Se empeñan en probar un mojito (¡venga, a agotar estereotipos de llegada!) pero no acabamos por decidirnos por ningún sitio, por lo que parece que seguiré sin probar el socorrido coctel caribeño. De hecho en todos estos meses, el único alcohol fuerte ha sido siempre ron baratito, sólo y sin hielo, a traguitos de la botella compartida. O sino el casero, el que llaman "chispa tren" o "bájate el blúmer", que es pura gasolina, y que se compra en alguna tienda escondida o casa particular. ¡Ay mamita, puro veneno!

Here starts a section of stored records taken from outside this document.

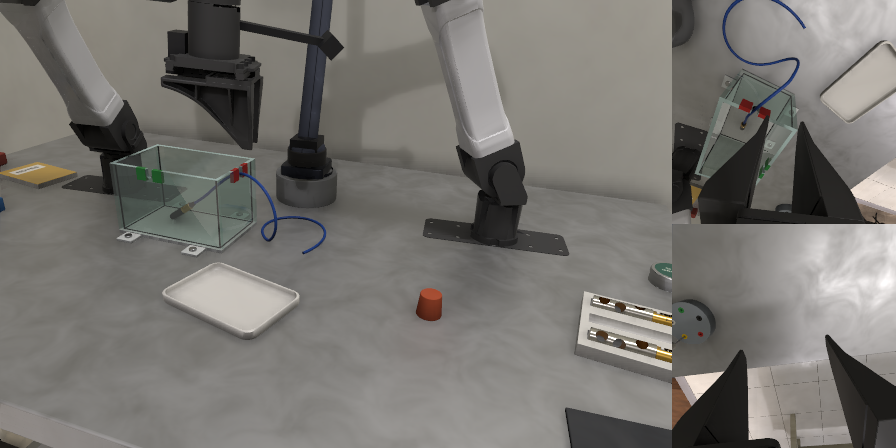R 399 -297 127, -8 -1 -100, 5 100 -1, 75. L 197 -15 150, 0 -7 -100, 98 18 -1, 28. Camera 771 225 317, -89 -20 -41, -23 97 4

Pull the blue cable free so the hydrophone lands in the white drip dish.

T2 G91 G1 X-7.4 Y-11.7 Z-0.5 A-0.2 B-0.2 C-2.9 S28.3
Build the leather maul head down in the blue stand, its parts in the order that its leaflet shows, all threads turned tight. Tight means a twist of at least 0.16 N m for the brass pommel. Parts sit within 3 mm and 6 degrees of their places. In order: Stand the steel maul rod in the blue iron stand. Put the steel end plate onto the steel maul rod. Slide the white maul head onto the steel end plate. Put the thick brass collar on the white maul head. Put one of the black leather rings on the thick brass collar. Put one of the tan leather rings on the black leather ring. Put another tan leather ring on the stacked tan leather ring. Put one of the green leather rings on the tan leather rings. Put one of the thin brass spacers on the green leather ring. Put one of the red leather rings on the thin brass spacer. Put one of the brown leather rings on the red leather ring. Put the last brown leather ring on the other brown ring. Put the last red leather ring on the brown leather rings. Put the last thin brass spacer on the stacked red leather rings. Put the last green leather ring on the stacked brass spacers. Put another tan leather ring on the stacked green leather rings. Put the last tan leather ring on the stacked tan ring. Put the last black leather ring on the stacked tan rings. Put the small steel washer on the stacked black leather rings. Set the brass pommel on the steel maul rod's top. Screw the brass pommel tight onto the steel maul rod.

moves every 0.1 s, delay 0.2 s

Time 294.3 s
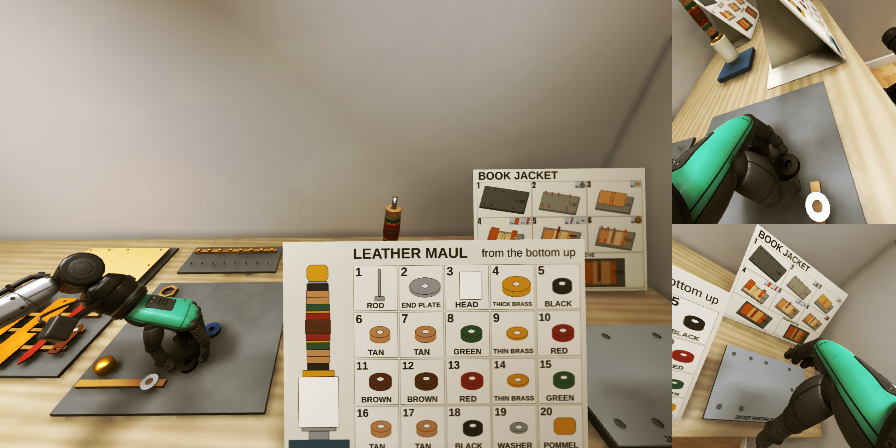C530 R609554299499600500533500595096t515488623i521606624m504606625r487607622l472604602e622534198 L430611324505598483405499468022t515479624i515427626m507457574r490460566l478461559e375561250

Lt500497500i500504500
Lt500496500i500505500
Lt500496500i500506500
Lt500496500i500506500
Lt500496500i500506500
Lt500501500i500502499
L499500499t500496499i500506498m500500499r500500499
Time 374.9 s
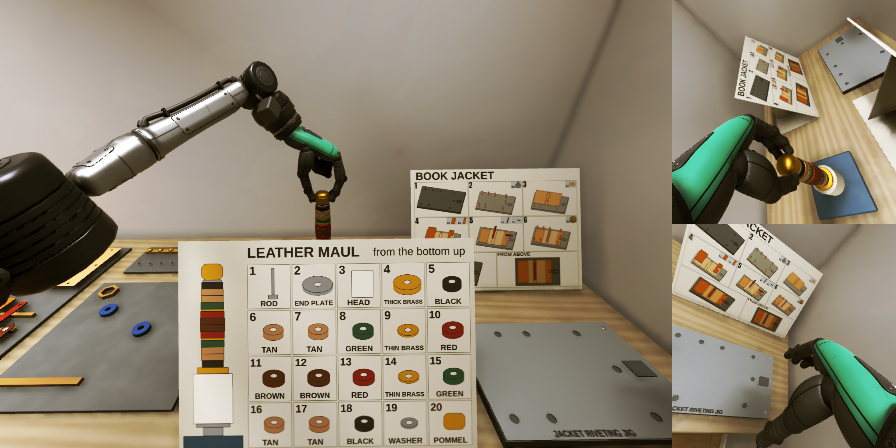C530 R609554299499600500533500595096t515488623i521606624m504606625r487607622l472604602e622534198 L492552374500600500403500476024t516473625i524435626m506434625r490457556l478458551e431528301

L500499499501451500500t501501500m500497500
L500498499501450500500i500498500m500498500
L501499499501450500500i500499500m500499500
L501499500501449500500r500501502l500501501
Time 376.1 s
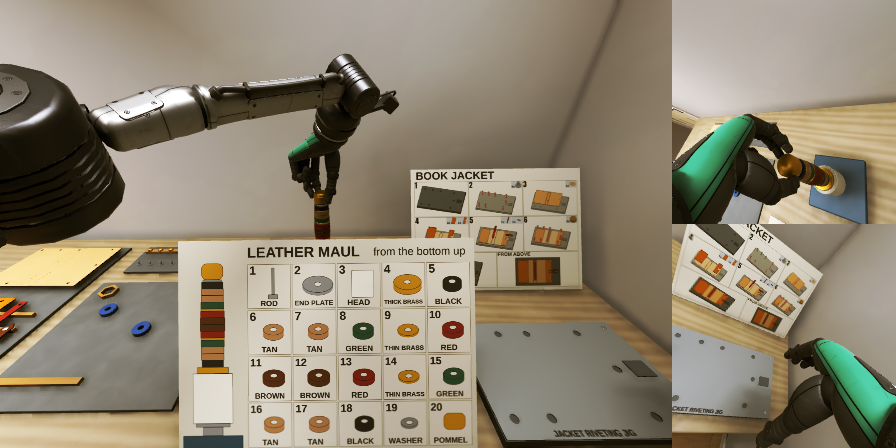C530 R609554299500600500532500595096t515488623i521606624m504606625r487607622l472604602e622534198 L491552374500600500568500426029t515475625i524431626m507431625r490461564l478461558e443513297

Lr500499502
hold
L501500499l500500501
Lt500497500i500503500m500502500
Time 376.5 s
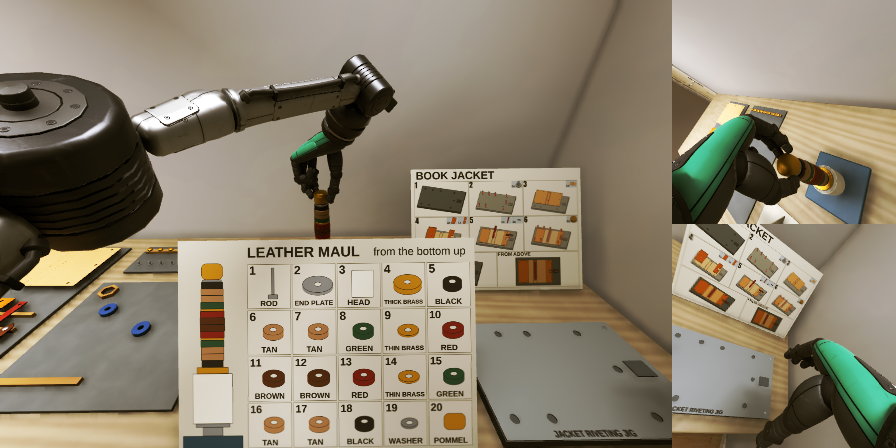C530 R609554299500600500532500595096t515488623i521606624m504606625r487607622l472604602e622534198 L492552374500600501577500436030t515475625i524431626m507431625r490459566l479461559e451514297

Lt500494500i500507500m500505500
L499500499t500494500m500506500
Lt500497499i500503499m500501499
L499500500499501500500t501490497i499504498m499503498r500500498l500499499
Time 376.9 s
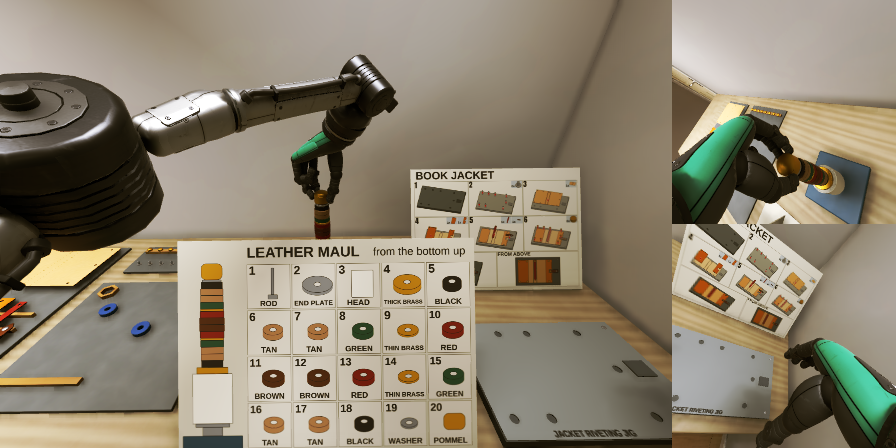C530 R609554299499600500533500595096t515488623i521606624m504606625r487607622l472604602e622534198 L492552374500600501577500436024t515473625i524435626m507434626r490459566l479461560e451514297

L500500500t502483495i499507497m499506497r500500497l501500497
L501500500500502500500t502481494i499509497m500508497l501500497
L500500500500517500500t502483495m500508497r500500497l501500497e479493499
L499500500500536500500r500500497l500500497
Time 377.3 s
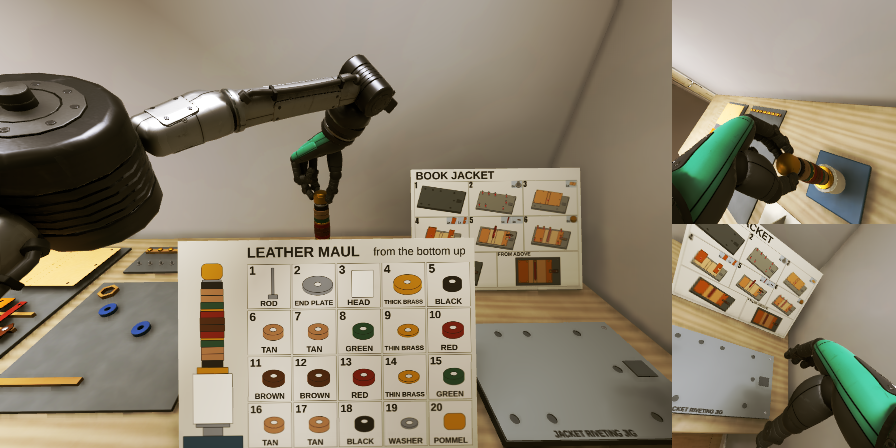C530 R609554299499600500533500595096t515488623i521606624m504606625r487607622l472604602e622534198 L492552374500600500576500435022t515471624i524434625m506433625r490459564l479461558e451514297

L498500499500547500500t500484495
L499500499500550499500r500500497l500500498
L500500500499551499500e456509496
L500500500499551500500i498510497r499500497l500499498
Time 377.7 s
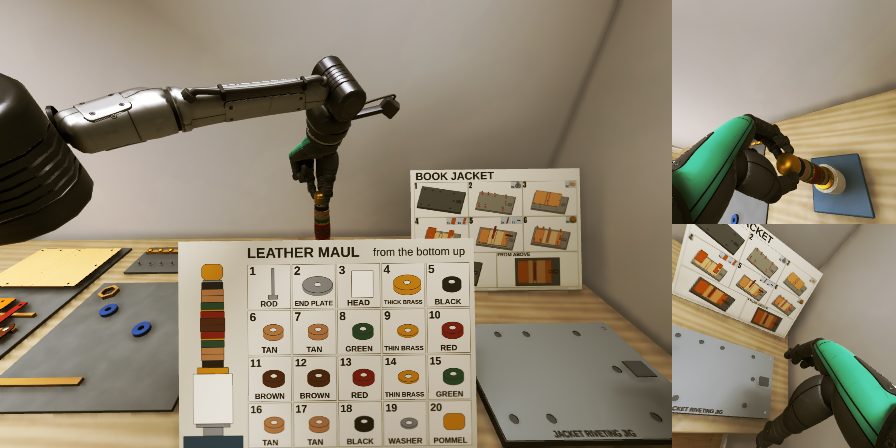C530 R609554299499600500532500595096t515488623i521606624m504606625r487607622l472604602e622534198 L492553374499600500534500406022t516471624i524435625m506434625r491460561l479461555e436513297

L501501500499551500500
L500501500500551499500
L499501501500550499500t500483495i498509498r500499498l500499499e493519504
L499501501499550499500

Además estos mexicanitos son entusiastas bebedores. Acabado el tequila, nos pasamos a la Guayabita, que es ron bastante aceptable. Pero cuando me los encuentro pidiendo Bucanero MAX les recomiendo que den marcha atrás, que mezclar con esa cerveza es un suicidio etílico instantáneo. Pero no logro convencerlos y acabamos acabados, errando alegres por un Malecón interminable, tratando de desanudar la lengua en interminables conversaciones con los personajes y grupúsculos que salpican el paseo. 

Malecón, habana cuba
foto: Manuel Mateo Lajarín

Y es que sin duda, si tuviera que elegir, me quedaría con el encanto de este lugar. Lugar de reflexiones, de fiesta, de encuentro, de ensueño, el Malecón es simplemente un lugar de vida. La gente pesca, duerme, toca la guitarra, sueña con el extranjero conversa, se reúne, trafica, se emborracha, o se abraza. Y siempre, siempre, vuelve.

Comentarios

  1. Enormemente visual tú relató. Se perciben hasta los sonidos y olores. Como si se estuviera allí. ¿quién pudiera? Gracias por llevarnos casi.

    ResponderEliminar
    Respuestas
    1. ¡Wow! Qué bonitas palabras las tuyas Miguel Ángel, gracias a ti por compartirlas. ¿Quién pudiera? ¡Quién pudiera regresar! ¡Muchísimas ganas de regresar a esta isla mágica!